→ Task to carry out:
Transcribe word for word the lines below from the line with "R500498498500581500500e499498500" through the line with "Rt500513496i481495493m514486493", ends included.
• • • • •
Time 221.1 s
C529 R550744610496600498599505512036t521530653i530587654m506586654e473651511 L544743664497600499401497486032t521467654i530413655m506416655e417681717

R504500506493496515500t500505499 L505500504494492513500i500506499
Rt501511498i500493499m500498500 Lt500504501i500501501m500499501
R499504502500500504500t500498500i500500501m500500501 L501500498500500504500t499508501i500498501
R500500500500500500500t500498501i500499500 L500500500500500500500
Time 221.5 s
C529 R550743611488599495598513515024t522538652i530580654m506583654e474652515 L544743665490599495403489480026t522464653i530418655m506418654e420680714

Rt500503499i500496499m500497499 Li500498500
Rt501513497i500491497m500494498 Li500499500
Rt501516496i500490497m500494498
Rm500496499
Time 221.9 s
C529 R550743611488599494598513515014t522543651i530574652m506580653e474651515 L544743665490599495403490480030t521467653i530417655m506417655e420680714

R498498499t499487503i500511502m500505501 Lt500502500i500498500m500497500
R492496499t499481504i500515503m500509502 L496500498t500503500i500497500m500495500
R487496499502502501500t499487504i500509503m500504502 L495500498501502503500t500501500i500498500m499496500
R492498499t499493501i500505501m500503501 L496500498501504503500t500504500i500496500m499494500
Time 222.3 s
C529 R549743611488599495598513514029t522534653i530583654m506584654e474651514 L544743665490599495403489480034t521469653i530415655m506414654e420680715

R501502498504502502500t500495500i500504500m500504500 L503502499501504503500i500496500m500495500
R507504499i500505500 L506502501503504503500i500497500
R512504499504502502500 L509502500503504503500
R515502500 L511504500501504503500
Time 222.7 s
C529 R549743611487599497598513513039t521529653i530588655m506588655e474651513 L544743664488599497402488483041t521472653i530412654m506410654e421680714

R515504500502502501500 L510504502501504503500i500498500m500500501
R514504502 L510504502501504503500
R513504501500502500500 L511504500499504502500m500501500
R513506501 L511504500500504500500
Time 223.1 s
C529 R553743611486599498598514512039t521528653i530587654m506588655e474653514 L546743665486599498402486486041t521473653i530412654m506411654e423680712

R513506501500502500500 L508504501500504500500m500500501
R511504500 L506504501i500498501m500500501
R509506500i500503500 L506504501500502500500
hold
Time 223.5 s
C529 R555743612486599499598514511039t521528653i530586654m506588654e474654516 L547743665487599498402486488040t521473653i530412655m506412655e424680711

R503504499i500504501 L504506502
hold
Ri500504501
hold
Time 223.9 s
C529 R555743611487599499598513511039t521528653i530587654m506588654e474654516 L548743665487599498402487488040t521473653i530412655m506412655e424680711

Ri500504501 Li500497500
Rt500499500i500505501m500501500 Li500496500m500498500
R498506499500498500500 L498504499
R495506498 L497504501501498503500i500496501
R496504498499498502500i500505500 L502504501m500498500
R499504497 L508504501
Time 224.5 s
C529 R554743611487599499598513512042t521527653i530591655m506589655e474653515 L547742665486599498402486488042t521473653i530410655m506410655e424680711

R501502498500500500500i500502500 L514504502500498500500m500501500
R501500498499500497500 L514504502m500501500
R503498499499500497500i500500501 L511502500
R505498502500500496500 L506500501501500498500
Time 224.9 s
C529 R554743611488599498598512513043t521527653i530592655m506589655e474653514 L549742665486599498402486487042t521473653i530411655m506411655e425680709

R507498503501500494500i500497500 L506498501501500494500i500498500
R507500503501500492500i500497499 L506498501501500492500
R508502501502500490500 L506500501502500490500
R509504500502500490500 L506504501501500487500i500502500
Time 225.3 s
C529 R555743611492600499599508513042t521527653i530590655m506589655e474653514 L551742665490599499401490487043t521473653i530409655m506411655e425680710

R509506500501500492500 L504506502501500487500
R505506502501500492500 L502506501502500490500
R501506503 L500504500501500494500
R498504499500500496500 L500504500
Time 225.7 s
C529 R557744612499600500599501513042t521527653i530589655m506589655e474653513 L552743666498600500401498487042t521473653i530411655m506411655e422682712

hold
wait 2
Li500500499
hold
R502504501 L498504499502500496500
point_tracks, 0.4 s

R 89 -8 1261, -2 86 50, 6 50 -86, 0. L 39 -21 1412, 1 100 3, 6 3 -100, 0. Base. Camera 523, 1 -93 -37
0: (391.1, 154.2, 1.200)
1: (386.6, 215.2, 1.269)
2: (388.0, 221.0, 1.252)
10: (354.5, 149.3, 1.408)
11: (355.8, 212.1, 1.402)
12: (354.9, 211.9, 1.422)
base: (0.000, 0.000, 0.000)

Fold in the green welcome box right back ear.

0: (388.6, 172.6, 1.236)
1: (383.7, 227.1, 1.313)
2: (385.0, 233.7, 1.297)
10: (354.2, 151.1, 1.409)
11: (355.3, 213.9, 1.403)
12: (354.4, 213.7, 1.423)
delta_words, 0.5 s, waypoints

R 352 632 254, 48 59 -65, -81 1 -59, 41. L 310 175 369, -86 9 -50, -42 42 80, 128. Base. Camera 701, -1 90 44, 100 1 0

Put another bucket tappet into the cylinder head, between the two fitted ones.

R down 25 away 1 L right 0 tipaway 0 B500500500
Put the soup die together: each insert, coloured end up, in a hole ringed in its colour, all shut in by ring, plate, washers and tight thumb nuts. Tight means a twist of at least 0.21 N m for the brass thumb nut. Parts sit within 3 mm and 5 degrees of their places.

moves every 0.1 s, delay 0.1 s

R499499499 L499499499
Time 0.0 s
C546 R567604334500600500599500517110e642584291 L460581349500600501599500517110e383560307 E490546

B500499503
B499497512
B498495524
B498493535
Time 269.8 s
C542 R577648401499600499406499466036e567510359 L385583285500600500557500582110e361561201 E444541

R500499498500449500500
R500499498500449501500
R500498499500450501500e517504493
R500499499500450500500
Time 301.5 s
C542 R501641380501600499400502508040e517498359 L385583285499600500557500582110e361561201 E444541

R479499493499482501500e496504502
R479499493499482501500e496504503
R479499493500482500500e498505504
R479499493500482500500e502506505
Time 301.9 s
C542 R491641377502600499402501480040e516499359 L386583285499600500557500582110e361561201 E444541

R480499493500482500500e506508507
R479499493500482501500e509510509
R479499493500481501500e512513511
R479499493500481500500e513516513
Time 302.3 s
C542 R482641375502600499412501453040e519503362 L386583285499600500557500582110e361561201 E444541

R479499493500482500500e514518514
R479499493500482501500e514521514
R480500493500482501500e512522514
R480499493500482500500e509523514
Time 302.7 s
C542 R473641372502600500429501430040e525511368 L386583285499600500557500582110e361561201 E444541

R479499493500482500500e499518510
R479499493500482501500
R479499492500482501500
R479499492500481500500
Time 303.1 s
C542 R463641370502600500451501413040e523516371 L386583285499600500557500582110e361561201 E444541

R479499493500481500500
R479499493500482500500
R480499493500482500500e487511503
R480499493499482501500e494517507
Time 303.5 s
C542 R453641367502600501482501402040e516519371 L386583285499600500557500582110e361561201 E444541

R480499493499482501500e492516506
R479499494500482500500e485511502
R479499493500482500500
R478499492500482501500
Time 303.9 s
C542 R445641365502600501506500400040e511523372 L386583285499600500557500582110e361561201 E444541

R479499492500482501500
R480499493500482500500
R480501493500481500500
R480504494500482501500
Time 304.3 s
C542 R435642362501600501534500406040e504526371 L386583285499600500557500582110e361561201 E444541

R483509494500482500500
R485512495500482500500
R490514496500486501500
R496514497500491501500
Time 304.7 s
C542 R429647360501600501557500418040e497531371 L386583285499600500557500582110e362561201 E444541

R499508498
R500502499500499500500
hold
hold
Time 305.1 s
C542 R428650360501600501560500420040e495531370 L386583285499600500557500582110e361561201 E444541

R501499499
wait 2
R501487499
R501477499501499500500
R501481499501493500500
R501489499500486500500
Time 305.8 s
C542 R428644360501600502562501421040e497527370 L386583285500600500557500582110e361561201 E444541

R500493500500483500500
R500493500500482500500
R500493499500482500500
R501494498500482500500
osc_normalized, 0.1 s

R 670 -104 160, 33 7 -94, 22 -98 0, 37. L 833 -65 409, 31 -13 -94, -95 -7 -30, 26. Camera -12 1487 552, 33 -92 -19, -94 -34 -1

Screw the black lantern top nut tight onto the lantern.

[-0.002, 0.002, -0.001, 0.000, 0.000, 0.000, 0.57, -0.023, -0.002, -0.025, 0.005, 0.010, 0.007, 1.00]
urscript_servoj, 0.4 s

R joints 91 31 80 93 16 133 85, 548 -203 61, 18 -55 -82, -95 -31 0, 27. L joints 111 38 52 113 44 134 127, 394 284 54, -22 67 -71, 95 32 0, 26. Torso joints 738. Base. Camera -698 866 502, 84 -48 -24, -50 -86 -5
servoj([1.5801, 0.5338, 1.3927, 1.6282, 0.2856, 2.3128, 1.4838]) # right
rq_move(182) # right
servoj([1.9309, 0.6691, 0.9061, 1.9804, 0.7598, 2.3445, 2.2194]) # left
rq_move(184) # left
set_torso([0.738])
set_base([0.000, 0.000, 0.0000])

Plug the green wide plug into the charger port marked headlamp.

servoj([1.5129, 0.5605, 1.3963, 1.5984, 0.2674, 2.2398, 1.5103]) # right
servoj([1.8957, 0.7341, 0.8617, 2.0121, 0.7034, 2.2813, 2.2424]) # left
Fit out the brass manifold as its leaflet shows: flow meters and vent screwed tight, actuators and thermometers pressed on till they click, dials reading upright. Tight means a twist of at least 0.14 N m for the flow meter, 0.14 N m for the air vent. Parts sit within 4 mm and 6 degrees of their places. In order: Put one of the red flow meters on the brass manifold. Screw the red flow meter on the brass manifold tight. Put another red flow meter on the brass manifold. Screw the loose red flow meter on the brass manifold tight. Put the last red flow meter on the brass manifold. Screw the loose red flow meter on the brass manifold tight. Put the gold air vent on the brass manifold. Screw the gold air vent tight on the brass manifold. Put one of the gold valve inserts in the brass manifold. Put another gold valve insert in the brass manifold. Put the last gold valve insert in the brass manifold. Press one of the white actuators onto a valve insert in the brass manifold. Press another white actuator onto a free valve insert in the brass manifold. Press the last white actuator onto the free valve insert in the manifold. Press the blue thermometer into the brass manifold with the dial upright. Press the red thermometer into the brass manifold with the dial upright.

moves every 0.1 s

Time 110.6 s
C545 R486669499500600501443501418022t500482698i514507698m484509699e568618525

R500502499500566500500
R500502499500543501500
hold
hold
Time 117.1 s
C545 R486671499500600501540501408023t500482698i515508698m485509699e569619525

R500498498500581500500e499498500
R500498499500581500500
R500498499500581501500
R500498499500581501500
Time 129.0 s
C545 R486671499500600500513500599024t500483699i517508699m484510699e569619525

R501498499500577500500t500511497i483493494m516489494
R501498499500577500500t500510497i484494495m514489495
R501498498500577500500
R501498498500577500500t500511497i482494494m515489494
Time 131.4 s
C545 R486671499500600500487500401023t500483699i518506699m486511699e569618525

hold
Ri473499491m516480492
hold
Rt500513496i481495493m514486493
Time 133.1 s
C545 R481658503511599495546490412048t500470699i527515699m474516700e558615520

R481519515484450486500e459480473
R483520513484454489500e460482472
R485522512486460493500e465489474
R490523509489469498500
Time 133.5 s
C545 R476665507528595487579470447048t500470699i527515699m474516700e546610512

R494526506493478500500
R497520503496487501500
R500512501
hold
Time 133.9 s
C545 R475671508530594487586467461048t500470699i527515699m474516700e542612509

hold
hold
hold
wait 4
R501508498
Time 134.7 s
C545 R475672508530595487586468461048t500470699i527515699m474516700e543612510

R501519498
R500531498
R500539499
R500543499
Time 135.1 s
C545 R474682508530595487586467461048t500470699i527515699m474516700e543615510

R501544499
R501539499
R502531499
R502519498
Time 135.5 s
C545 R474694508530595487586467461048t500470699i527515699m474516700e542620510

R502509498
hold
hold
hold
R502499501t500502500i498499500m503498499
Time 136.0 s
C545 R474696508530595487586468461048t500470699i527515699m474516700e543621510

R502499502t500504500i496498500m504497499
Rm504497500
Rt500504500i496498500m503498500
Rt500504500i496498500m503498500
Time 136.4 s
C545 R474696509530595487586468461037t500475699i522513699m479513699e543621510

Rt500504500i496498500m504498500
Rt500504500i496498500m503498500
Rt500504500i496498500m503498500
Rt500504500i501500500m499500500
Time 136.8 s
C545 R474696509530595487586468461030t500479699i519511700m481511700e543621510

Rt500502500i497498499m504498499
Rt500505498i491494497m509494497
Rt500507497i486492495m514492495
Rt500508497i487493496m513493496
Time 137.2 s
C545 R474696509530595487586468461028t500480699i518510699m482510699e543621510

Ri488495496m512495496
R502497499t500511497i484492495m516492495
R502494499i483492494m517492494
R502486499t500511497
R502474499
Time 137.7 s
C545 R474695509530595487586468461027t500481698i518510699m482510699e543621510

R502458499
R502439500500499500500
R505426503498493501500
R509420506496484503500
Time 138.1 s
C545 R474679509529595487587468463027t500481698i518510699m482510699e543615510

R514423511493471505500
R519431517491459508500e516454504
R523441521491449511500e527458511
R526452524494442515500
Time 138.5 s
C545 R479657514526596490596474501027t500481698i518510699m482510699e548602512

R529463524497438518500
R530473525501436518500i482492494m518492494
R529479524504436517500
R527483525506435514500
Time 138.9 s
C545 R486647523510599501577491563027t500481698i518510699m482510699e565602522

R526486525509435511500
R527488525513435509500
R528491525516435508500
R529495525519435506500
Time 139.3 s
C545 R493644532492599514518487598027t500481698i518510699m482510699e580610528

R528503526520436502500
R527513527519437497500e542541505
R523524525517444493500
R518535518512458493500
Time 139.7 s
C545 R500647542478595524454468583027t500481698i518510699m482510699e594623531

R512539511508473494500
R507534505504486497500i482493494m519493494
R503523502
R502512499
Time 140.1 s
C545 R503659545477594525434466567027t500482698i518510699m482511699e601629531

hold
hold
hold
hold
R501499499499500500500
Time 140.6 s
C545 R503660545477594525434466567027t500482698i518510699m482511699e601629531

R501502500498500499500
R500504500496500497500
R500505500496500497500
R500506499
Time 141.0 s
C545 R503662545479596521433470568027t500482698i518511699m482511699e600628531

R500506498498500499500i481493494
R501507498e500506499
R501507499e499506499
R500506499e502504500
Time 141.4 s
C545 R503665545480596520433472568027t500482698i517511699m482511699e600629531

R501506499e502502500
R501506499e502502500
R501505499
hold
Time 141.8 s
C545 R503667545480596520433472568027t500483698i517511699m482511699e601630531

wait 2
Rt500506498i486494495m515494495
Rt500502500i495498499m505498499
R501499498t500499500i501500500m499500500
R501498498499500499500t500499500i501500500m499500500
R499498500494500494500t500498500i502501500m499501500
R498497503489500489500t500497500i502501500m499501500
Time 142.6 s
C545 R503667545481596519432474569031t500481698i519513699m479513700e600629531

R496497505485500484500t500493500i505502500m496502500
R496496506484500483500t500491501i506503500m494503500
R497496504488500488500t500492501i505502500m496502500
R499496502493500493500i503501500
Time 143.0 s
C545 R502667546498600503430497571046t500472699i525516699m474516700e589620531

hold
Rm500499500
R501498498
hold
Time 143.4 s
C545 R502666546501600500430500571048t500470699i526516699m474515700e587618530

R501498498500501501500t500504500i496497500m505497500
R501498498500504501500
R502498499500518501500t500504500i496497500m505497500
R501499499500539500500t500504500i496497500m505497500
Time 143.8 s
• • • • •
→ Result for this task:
R500498498500581500500e499498500
R500498499500581500500
R500498499500581501500
R500498499500581501500
Time 129.0 s
C545 R486671499500600500513500599024t500483699i517508699m484510699e569619525

R501498499500577500500t500511497i483493494m516489494
R501498499500577500500t500510497i484494495m514489495
R501498498500577500500
R501498498500577500500t500511497i482494494m515489494
Time 131.4 s
C545 R486671499500600500487500401023t500483699i518506699m486511699e569618525

hold
Ri473499491m516480492
hold
Rt500513496i481495493m514486493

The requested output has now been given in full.